During the Vietnam War, as in any war, children can become displaced because of the loss of their parents. The country has already lost so many people, and often there is no one to take these little orphans, so they often end up in an orphanage, waiting for someone to come along and adopt them. Many times, they live their entire childhood in that orphanage. For a country that has already be devastated by war, the cost of raising these children is detrimental. Such was the case for orphaned children from the Vietnam War. Then the United States made the decision to airlift these children to the United States to be adopted by American families who were waiting for children. The plan was dubbed Operation Baby Lift, and while it would end up being successful, it got of the a sad and rocky start on April 4, 1975, when the first plane crashed shortly after taking off from Tan Son Nhut airbase in Saigon. On board were more than 300 passengers. Of those, 138 passengers, mostly children were killed.

Captain Dennis “Bud” Traynor was the captain on the plane. Many of the 138 passengers were children, and many of them were under age 2 and so small, they had to be carried onto the plane. “We bucket-brigade-loaded the children right up the stairs into the airplane,” Traynor remembers. The flight began normally, but shortly into the flight, when the plane’s cargo doors malfunctioned they blew out, taking with them a chunk of the tail. There was a rapid decompression inside the aircraft, causing the pilot, Traynor, to crash land the C-5 cargo plane into a nearby rice paddy. Traynor managed to stabilize the plane and turn it back toward Vietnam. After that, his only option was a crash landing. The impact was fierce. “It cut all control cables to the tail,” explains Traynor. “So I’m pulling and pulling and pulling, and my nose is going down further and further and we’re going faster and faster and faster, and I can’t figure this out. We came to a stop and I thought to myself ‘I’m alive,'” he says. “And so I undid my lap belt, fell to the ceiling, rolled open the side window, and stepped out and saw the wings burning. And I thought, ‘Oh no, that’s the rest of the airplane.'” Out of the more than 300 people on board, the death toll included 78 children and about 50 adults, including Air Force personnel. More than 170 survived.
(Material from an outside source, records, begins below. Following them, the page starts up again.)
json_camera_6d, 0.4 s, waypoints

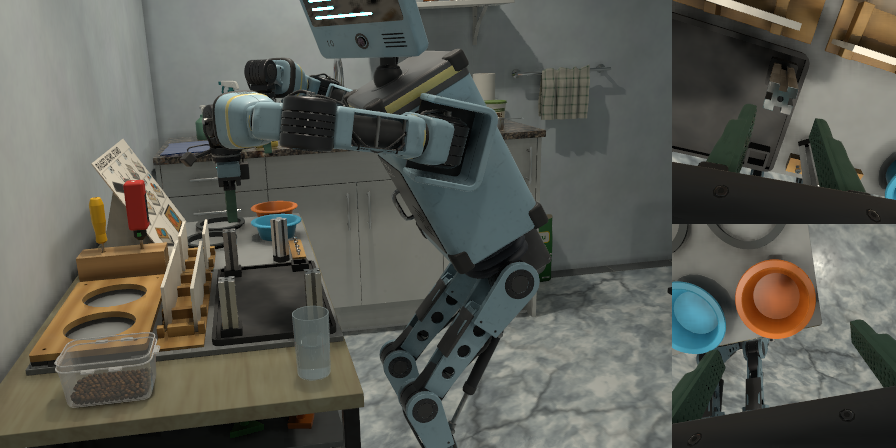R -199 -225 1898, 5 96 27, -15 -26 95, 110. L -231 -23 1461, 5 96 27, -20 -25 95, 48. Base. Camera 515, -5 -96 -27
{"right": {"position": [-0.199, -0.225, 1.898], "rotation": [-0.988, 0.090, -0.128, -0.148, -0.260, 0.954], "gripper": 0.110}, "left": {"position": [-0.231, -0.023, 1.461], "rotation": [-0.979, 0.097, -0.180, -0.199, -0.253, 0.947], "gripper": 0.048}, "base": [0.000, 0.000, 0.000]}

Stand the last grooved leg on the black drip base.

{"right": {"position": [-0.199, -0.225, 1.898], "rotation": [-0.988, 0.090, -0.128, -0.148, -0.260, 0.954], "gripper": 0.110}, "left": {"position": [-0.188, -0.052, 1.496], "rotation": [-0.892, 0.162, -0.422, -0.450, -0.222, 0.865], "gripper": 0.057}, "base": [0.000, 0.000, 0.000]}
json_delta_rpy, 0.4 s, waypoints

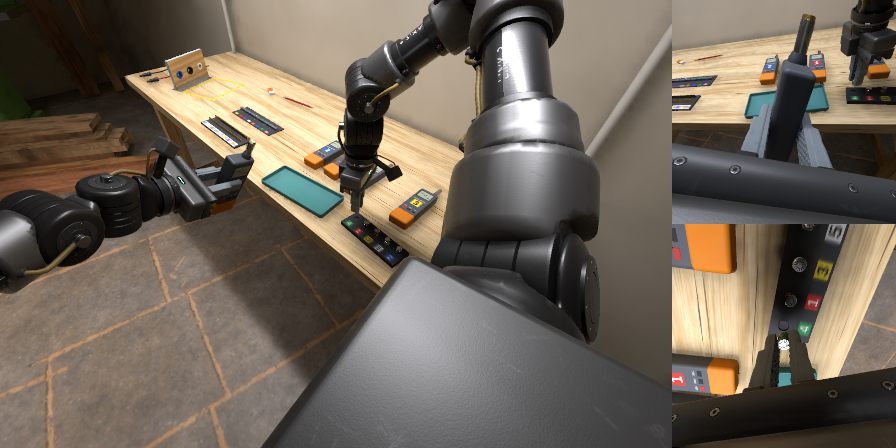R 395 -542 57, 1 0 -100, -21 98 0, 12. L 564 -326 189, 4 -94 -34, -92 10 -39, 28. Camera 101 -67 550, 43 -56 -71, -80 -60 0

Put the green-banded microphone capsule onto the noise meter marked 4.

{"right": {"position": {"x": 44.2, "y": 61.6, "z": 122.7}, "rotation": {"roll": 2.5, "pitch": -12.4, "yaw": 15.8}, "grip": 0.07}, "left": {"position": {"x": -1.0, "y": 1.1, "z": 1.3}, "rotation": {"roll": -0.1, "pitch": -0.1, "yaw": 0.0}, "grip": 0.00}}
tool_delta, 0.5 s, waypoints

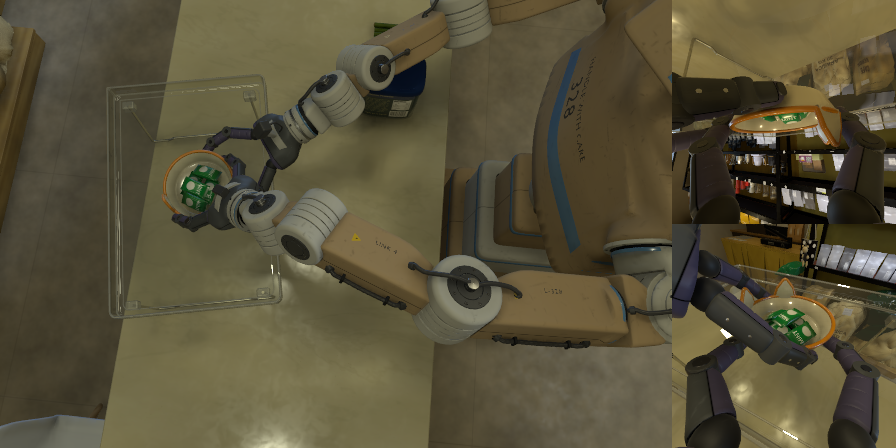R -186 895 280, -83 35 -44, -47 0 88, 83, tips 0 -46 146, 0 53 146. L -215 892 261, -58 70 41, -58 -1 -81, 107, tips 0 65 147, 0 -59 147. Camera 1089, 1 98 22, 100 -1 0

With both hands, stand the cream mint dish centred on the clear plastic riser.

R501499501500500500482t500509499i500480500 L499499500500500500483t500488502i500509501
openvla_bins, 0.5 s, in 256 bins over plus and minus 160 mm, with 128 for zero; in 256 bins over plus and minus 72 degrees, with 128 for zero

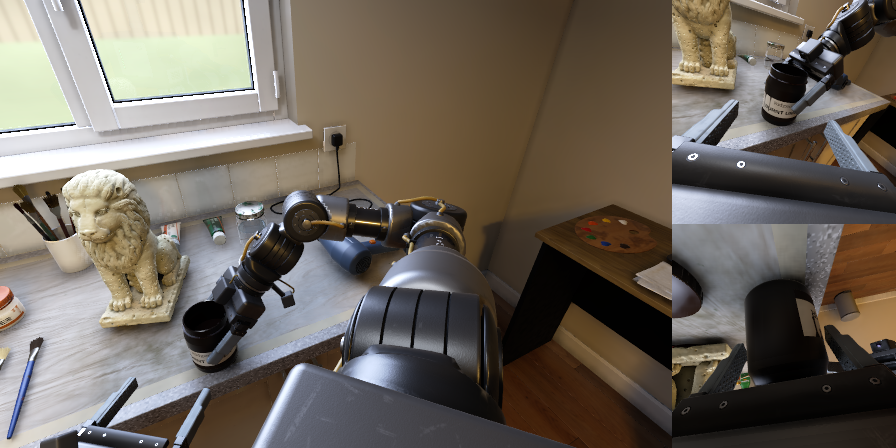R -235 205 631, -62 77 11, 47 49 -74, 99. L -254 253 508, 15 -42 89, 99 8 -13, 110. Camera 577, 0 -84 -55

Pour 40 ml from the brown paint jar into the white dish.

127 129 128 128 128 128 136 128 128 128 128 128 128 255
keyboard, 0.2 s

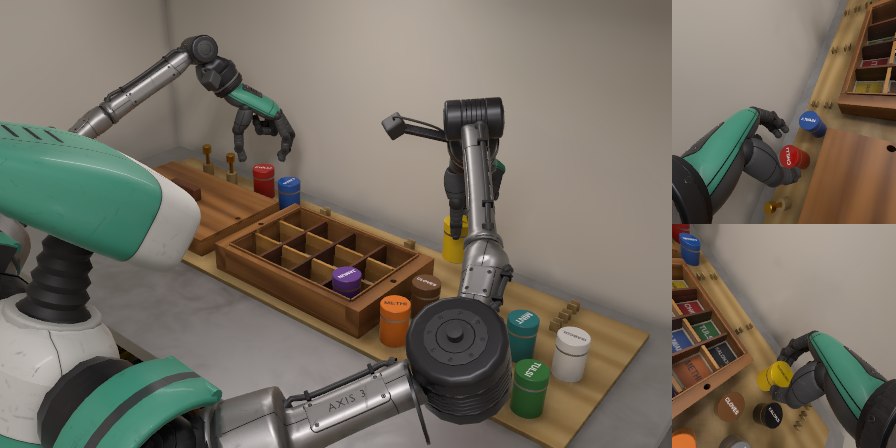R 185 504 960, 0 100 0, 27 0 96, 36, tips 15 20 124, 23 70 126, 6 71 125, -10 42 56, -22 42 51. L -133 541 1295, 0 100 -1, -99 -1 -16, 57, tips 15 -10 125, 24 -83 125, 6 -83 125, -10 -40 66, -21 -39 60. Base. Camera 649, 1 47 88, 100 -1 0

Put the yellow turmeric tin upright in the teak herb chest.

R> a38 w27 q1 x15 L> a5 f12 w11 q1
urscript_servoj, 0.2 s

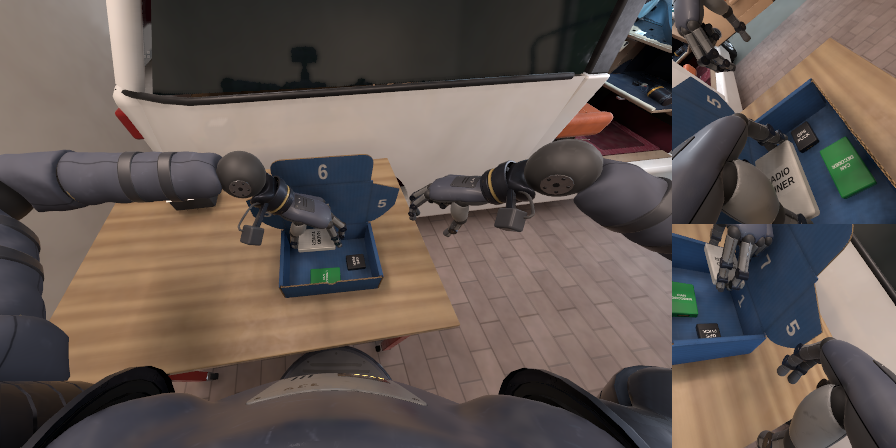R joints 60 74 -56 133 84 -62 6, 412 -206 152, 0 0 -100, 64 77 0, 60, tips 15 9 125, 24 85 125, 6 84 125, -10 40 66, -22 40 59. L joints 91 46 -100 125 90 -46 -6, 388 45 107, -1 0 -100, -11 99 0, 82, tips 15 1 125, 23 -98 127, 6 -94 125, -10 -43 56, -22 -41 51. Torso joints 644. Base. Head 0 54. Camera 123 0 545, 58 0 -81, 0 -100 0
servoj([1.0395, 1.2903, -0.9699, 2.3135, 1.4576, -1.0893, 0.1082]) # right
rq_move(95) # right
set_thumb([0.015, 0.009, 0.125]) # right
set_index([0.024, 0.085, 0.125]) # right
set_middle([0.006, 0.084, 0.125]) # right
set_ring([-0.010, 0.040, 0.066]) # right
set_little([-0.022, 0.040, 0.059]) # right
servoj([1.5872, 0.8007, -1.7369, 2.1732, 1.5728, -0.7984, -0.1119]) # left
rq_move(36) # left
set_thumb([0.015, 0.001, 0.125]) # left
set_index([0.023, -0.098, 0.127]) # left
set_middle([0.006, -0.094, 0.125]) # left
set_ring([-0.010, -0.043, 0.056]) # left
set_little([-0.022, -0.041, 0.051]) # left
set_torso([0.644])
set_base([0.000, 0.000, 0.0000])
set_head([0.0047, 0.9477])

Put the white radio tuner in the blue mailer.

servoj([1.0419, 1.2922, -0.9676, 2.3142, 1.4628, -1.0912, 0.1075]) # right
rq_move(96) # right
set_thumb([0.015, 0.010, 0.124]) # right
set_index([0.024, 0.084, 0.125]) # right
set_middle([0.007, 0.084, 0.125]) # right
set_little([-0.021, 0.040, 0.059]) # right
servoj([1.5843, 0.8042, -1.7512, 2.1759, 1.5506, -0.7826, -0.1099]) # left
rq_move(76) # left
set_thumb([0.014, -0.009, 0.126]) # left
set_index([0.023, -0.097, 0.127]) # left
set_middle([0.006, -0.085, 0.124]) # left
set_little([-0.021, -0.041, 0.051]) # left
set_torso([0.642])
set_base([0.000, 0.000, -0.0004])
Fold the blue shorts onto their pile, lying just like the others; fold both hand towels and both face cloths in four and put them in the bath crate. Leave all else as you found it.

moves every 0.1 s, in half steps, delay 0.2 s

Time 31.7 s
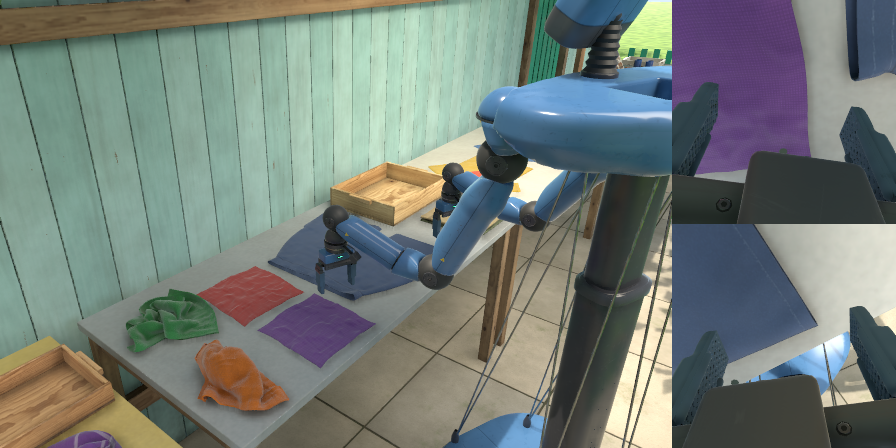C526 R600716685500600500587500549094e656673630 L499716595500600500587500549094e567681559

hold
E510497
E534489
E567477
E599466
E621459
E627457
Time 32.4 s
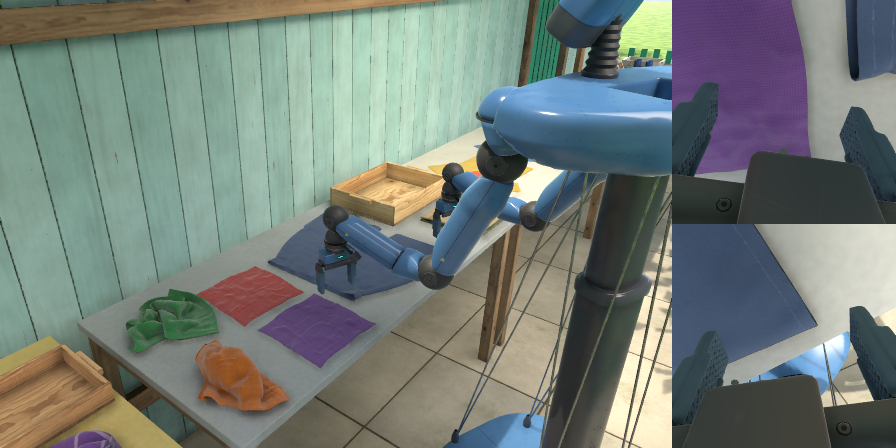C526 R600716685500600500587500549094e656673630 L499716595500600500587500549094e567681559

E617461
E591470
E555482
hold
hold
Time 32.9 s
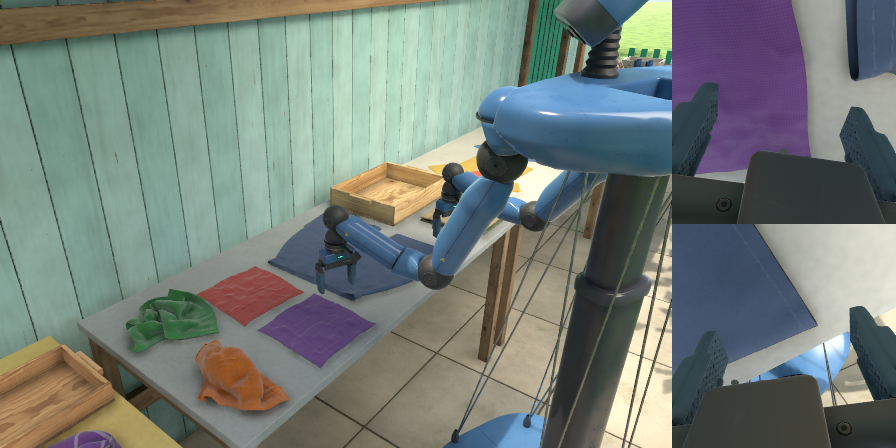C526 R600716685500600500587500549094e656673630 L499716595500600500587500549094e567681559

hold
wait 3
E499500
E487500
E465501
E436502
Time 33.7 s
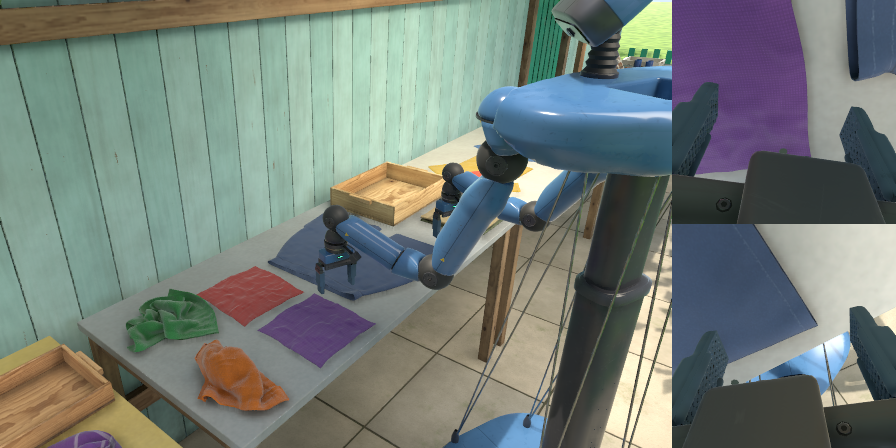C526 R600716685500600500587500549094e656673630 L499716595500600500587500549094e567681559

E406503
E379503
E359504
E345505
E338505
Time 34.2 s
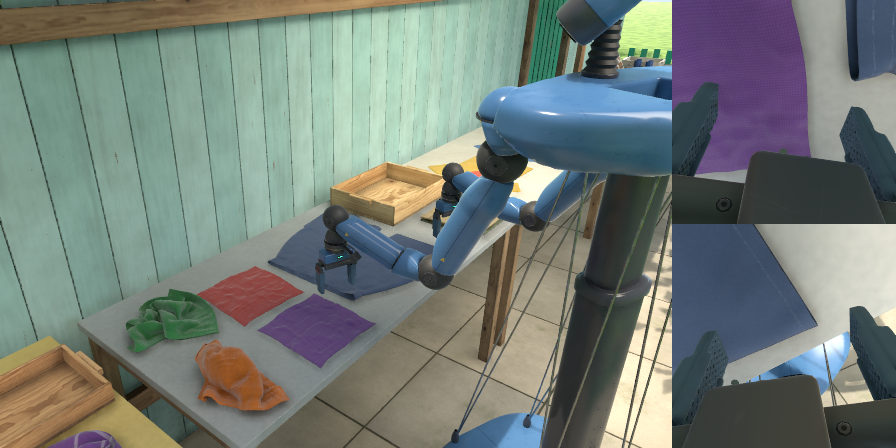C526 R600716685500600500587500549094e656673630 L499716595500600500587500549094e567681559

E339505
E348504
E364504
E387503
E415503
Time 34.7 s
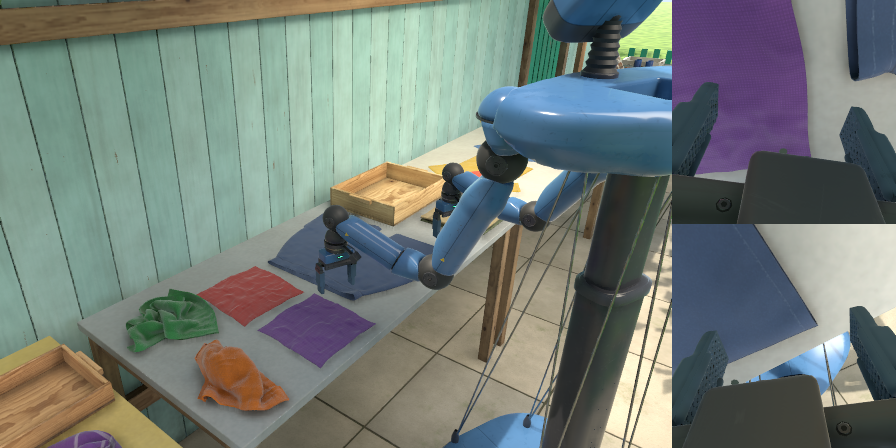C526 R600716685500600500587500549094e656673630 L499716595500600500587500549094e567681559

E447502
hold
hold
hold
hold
While it was an unusual plan, hatched in the midst of the political fallout, the United States government announced the plan to get thousands of displaced Vietnamese children out of the country. President Ford directed that money from a special foreign aid children’s fund be made available to fly 2,000 South Vietnamese orphans to the United States. Operation Baby Lift lasted for just ten days. Baby Lift was carried out during the final, desperate phase of the war, as North Vietnamese forces closed in on Saigon. Although this first flight ended in tragedy, the rest of the flights were completed safely, and Baby Lift aircraft brought orphans across the Pacific until the mission’s conclusion on April 14, just 16 days before the fall of Saigon and the end of the war.